Thursday, April 26, 2012

Opening Pandora's box

I was looking through some old drafts and found this.....it may be a year old, but its core is still pertinent.

A whole lot of soul-searching has been going on and this morning I finally hit upon the core elements that I had been hiding from.  I read a devotional challenging us to look at our fears and then give them over to God.  The thing was I have always tried to hide from my fears, if fear is even the right word.  So here goes – this is what I came up with…..I question and doubt the reason, I lack the trust and I seem to not believe, but I want to, or at least I say I do!  Are these the words of a mid-life crisis?  Of a menopausal momma?  Of an unbeliever?  Maybe all three, even if I don’t want them to be representative of me!  All summer long, a friend and I have been going through the various letters of Paul to the different peoples he visited.  I don’t know why it is in Galatians that I finally hit upon his journey in a parallel way to my life, until I read the passage about the outset of his journey in Christianity.  Paul, you see, initially went off by himself for a period of three years to pray and study.  He didn’t seek the counsel of anyone, including the pillars of the Christian faith.  I have failed in this part of my journey, instead looking for someone to just give me the answer to that which I seek.

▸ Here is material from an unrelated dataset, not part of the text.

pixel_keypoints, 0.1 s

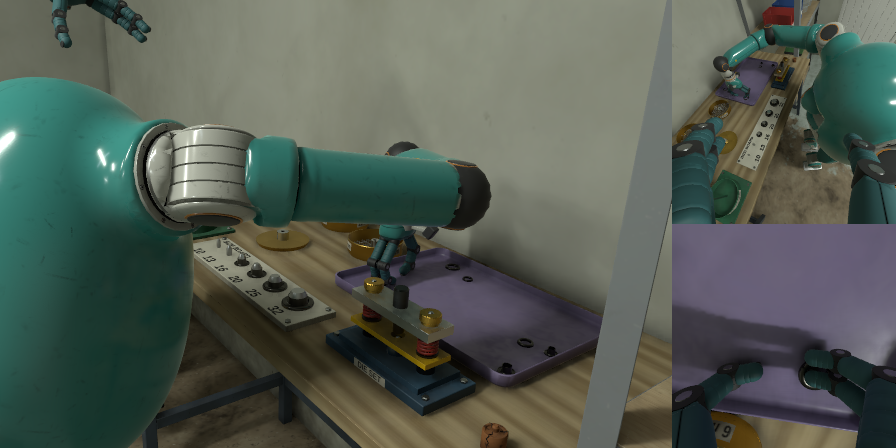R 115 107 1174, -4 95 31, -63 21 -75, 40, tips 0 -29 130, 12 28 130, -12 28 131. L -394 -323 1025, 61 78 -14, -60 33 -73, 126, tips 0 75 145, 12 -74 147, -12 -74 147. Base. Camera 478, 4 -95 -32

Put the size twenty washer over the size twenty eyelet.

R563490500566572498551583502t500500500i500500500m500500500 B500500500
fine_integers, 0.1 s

Plus/minus 6 years ago, I would say I had what I would call my mountain top experience.  I had made brief excursions to a Christian base camp before, but had really never scaled the mountain and who knows; maybe I’m just flirting with another base camp, just a bit higher up the elevation.  I’m sharing, not as an end in a search for an outpouring of empathy, but because in some fashion or another, I’ve labeled myself a communicator.

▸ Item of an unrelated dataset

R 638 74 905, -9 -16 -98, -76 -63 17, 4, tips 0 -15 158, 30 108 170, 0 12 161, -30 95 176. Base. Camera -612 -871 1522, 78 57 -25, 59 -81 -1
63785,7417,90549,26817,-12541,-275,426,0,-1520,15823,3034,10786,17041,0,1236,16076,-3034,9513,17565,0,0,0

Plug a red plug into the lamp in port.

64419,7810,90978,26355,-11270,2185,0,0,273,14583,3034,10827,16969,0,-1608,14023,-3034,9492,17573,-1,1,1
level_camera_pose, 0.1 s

To take the first item mentioned, I question and doubt the reason.  My journey up to this point has been what I would like to think is a quest to help others, but is it?  Last night I was speaking with a friend and she went on about how I seem to have a passion for wanting to help others.  Yes, this is what I want to believe is my passion, but the more emphasis that was placed on this, the more I started hearing this nagging voice in my brain saying…..tell them the real reason and see what they think then.  The reason I would say that I question and doubt my reasoning's, is because I am able to take satisfaction of a job (hopefully) well done.  Is it really my desire to help, or is it really more of a desire to fulfill my ego for praise?  Certainly I try to deflect the accolades as being afforded opportunities presented to me by God, but…..and there is that but.  When I was placed in the position of caregiver, I felt “alive” which seems to be a “sick” thought, especially when the person I was caring for was going through what she was going through.  No I never felt like I could “fix” it, it was more the aspect of being needed and making a difference that stoked me.  At a recent seminar honoring Hospice volunteers, a 30 year volunteer who was 94 stated that we all should be pursuing our passions.  Life is short and if we aren’t pursuing what it is that makes us happy, and then we need to make a change and find out what will.  Sage advice isn’t it?  But at whose expense?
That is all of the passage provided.